I fulfilled one of my goals for “England 2025”—to return to Deal on the Channel coast, a place that thoroughly charmed me during my 5-day stay in 2023.
Deal’s most obvious draw is its sloping, peach-pebble beach. Great Britain has a ridiculous amount of coastline. Much of it is so convoluted that the island exemplifies the infinite coastline paradox in fractal geometry, wherein the length of the coastline increases to the theoretical point of infinity as the unit of measurement decreases. (Picture measuring the coastline with the length of your thumbnail vs. a yard stick vs. a telephone pole. The smaller the unit, the more crannies and jags it can tally. ) Most Britons have favorite places along the coast, and places like Deal, where the convolutions straighten open out into long, open beaches, are much loved.
In London Calling I described my 2023 visit to Deal, including an encounter with Julius Caesar and the perfect tea hut. Here’s how Hut 55 looks now, on a mild-’til-blustery, sunny-’til-cloudy day: largely unchanged since my last time. I.e., perfect.
Tea still strong enough to grow hair on your chest, but as this is a civilized nation, decaf tea as well, a host of non-dairy milks, coffee of course, and essential hot chocolate. Cold bevs in the cooler out front—the full range needed for the day’s skittish weather. Plus carbs: cakes, scones, biscuits, muffins, and “tiffin”—a no-bake rocky road bar whose calorie content, like the fractal coastline, approaches infinity if you measure it too closely.
They were out of ginger and walnut cakes this time so I chose a biscuit (aka cookie). I was so hungry that I probably looked like one of these dogs—as alert and focused as they, but hopefully a bit more intelligent.

A short distance farther on, tea still warm and biscuit half eaten, I revisited the spot in Lower Walmer where Julius Caesar landed long ago.
This paragraph in the lower left tickled my sense of history and absurdity. History, because, well, yeah:
“Julius Caesar first landed in Britain just north of here in August 55 B.C. He encountered strong resistance from the native Britons and stayed only a few weeks. Bad weather had prevented reinforcements and resupply. Despite one more abortive landing one year later further north, it was nearly 100 years before Emperor Claudius [forever Derek Jacobi] managed to make Britain a part of the Roman empire.”
(“Managed to” is nicely passive-aggressive, don’t you think?)
So much for the history bit. The absurdity bit was that I kept picturing Caesar and his lieutenants, scruffy and bilious from their sail (or row?) across the windy Channel, clambering up the pebbled beach to the queue at Hut 55, being admonished by the locals to await their turn before sheepishly ordering tea and toasties. In Latin.
Because of my perpetual weirdness, that got me thinking about time and space. “George Washington slept here” is nothing compared to standing where ole’ Julius got his hat handed to him by the locals two millennia ago. But what was that compared to the long history of the Britons he encountered? And who were they compared to the history of the island itself? Through how many eons had the earth risen and fallen and the seas rolled, roiled, and shifted to create the countless pebbles that cover this stretch of coast? What is human history to any of that?
We’re not the only Earth species that laughs. But how did the universe unfold so that an organism capable of pondering time that way and imagining Caesar queuing up for tea could come along?
What happened in the whole of consciousness the first time a self-aware, biological being imagined unlikely or impossible juxtapositions and laughed out loud?
(Hmm….if you remove the word “biological” from that sentence, might I have just described what triggered the big bang?)

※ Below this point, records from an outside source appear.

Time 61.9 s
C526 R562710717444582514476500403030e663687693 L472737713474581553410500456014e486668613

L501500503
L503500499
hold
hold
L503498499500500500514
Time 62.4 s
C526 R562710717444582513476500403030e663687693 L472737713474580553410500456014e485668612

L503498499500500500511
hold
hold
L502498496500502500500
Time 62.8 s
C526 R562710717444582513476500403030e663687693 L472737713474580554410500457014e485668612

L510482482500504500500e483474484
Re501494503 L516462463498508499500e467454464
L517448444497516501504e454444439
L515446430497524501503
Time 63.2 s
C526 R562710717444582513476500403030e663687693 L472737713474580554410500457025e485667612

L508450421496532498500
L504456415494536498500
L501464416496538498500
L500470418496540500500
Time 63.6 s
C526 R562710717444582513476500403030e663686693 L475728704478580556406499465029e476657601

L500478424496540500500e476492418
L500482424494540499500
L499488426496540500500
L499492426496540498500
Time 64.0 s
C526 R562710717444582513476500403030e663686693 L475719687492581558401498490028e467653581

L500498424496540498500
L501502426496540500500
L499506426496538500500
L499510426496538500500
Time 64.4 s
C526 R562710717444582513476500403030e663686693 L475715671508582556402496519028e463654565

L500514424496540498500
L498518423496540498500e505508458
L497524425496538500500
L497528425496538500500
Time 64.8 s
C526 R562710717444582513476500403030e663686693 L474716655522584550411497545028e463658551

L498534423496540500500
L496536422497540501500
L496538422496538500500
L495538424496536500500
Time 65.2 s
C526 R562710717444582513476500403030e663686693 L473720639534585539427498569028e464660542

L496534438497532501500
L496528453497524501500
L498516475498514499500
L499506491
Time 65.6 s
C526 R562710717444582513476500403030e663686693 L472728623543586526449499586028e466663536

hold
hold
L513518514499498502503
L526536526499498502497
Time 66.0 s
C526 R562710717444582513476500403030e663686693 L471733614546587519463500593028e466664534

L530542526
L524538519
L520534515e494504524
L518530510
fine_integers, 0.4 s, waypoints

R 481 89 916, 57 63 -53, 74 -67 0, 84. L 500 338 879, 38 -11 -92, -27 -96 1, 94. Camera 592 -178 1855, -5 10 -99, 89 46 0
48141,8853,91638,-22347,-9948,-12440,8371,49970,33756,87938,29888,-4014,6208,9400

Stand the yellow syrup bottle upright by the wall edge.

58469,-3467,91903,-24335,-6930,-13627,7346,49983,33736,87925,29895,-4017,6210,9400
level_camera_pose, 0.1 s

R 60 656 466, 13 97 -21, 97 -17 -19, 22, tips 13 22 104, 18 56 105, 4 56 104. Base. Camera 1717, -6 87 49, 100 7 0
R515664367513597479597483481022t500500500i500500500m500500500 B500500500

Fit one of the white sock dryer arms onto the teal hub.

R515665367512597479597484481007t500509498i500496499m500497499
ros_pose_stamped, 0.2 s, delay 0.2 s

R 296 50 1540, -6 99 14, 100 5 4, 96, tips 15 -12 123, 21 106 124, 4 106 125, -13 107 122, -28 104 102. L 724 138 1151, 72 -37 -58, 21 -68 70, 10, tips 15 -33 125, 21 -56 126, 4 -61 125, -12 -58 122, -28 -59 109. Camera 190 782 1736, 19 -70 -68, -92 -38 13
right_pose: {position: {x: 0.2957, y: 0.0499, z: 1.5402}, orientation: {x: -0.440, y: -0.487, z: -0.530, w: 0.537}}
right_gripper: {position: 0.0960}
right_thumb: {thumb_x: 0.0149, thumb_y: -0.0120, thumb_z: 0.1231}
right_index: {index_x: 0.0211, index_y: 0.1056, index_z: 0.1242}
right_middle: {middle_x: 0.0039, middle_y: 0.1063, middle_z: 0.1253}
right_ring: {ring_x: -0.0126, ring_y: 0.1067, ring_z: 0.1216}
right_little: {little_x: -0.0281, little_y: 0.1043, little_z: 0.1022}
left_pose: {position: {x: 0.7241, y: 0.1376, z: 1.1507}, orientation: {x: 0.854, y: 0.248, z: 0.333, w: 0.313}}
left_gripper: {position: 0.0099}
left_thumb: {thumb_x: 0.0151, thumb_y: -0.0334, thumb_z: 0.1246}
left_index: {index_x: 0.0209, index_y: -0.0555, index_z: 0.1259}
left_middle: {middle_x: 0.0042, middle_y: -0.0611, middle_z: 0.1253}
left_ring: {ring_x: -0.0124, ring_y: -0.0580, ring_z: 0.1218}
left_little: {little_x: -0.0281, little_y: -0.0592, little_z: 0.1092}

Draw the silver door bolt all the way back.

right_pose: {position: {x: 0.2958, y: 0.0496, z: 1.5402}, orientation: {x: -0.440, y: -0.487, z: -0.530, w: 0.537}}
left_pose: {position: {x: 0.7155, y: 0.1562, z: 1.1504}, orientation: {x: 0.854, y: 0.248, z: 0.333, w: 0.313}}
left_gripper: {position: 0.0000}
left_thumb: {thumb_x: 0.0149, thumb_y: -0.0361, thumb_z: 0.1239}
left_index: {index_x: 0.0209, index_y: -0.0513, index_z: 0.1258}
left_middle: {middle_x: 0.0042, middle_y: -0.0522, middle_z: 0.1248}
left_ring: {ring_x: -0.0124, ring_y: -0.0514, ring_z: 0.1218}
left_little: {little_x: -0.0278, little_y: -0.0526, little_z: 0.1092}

Anyhoo…here’s a 2023 photo from the trail along the chalk cliffs beyond Walmer. I’m well past the end of this year’s English sojourn. I didn’t walk as far this time, but I hope to on my next visit, perhaps even all the way to Dover. I’ll bring tea in a flask, maybe mutter a bit of high school Latin, and ponder the history of the chalk.
Post script:
One of the late great George Booth’s cartoons for The New Yorker, of a Roman legion meeting a lone shepherd, was captioned General Varus’ compliments. Which way to Teutoburgervald? That image and caption have been rattling around in my brainium since the 1980s and likely inspired my vision of Caesar queuing up for tea. Human memory—another unfathomable strangeness!